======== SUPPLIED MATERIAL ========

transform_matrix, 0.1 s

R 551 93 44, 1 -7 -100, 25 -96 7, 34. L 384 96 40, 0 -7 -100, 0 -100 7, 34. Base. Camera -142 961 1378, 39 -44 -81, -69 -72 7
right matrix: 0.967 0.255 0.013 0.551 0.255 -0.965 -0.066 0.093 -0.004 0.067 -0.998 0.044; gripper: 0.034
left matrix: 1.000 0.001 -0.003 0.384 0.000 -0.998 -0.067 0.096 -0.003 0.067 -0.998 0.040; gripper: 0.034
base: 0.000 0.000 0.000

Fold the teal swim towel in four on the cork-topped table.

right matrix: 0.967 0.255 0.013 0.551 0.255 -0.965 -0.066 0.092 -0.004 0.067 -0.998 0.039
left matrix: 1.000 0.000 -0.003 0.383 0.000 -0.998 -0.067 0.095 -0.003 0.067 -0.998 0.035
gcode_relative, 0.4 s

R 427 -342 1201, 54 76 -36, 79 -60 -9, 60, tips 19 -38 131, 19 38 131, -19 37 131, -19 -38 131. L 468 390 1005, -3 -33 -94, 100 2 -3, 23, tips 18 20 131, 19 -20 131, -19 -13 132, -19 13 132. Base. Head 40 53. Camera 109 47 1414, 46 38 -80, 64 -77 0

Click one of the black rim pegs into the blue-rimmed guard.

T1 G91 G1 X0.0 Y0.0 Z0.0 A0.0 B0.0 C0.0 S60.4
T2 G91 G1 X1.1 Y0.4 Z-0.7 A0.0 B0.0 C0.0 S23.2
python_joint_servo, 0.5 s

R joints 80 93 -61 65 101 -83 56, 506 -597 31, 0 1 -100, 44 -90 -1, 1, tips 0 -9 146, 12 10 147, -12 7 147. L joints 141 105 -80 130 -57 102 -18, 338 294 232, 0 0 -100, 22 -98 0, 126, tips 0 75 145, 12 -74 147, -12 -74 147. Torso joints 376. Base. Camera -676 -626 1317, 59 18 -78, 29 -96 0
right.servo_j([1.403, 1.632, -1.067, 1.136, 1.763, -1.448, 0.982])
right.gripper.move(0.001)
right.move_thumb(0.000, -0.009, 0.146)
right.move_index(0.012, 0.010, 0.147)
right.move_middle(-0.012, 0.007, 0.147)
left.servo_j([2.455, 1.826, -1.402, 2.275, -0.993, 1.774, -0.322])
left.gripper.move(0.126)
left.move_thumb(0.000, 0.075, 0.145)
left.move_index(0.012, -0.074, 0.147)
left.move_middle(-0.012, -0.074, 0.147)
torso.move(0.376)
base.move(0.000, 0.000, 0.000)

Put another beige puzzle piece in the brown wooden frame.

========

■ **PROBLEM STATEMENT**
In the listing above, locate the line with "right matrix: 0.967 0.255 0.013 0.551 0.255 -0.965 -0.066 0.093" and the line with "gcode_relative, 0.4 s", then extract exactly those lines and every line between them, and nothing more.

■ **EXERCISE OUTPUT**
right matrix: 0.967 0.255 0.013 0.551 0.255 -0.965 -0.066 0.093 -0.004 0.067 -0.998 0.044; gripper: 0.034
left matrix: 1.000 0.001 -0.003 0.384 0.000 -0.998 -0.067 0.096 -0.003 0.067 -0.998 0.040; gripper: 0.034
base: 0.000 0.000 0.000

Fold the teal swim towel in four on the cork-topped table.

right matrix: 0.967 0.255 0.013 0.551 0.255 -0.965 -0.066 0.092 -0.004 0.067 -0.998 0.039
left matrix: 1.000 0.000 -0.003 0.383 0.000 -0.998 -0.067 0.095 -0.003 0.067 -0.998 0.035
gcode_relative, 0.4 s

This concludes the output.